Photo/Illutration Yukio Edano acknowledges the applause of fellow lawmakers after he was elected leader of the newly merged Constitutional Democratic Party of Japan on Sept. 10. (Shinnosuke Ito)

The newly formed largest opposition party has elected the same leader, retained the same name and faces the same challenge of trying to regain the public’s trust to run the government.

Yukio Edano on Sept. 10 was elected president of the Constitutional Democratic Party of Japan (CDP), easily defeating Kenta Izumi, policy chief of the old Democratic Party for the People (DPP).

Edano, 56, who headed the former CDP, received 107 votes, compared with 42 for Izumi, 46.

The merger between the CDP and the DPP to create the new party has largely been overshadowed by the resignation of Prime Minister Shinzo Abe and the ruling Liberal Democratic Party’s election to pick a new leader.

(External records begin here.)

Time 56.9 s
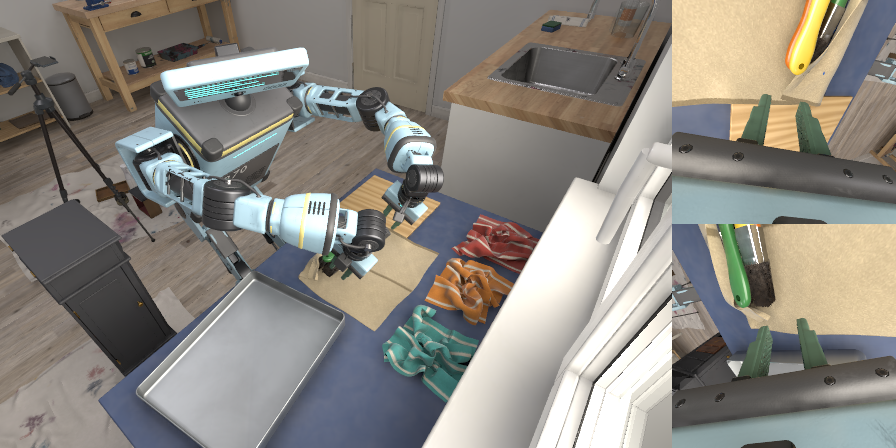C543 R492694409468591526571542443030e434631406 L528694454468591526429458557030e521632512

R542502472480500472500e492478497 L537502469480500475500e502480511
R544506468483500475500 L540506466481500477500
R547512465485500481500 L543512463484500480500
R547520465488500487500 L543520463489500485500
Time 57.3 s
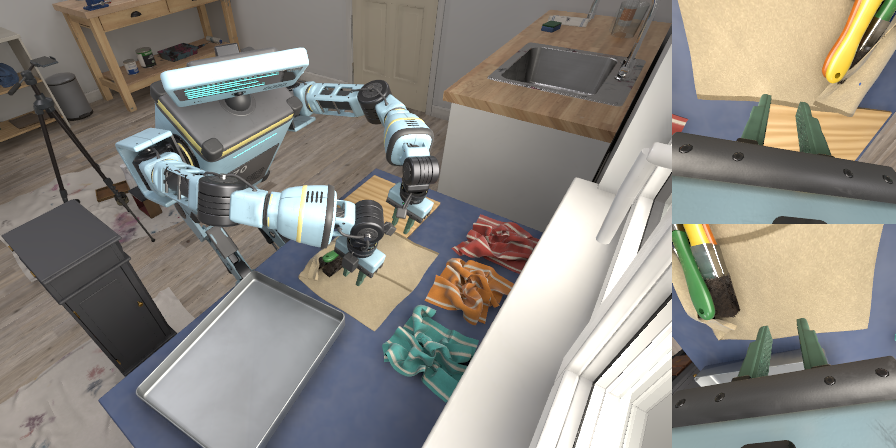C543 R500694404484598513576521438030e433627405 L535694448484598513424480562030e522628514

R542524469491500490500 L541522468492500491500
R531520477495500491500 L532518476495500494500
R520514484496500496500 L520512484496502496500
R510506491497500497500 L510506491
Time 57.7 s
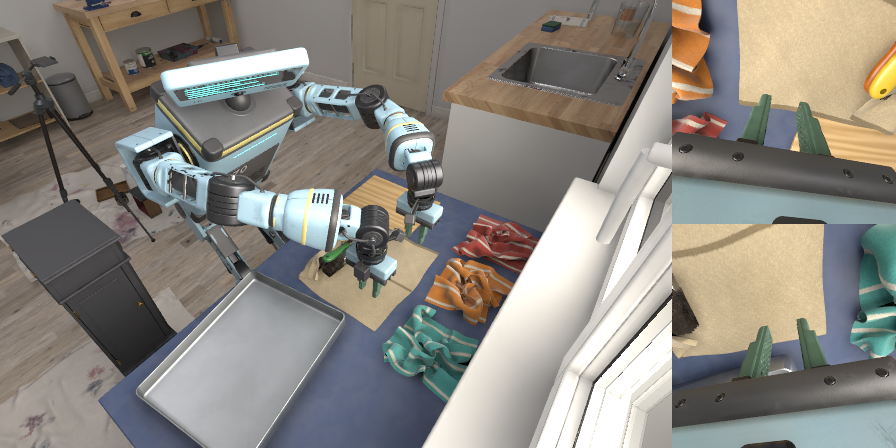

But the new CDP does have 149 Diet members, making it by far the largest opposition party, and it intends to quickly gain positive reviews.

“I will make every effort to turn our party into a viable alternative for taking over the government in the next Lower House election and have the public choose us,” Edano said after being elected to lead the merged party.

The former CDP struggled to gain ground on the ruling coalition over the past three years.

And Edano will also have to erase the public’s image of the bickering and ineffectual Democratic Party of Japan that fell from power in 2012, paving the way for Abe’s second stint as prime minister and seven years and nine months of LDP domination.

The newly merged party is in many ways a regathering of various elements of the DPJ that finally broke up three years ago.

Edano proposed CDP as the name of the new party, which received 94 votes from lawmakers. The Democratic Party, suggested by Izumi, gained 54 votes.

The new CDP will also need cooperation from other opposition parties to prepare for the next Lower House election.

Twenty-two members of the former DPP decided not to join the new opposition force. The new party only has about 200 candidates lined up for the 289 single-seat districts of the Lower House.

The new CDP will also have to change its tactics.

Opposition lawmakers have spent much of the past seven years criticizing Abe’s policies, including his efforts to revise the pacifist Constitution and to reinterpret it to allow for limited exercise of the right to collective self-defense.

But with Chief Cabinet Secretary Yoshihide Suga comfortably leading in the LDP’s presidential election scheduled for Sept. 14, the CDP may have to shift its focus because Suga is not as ideological as Abe.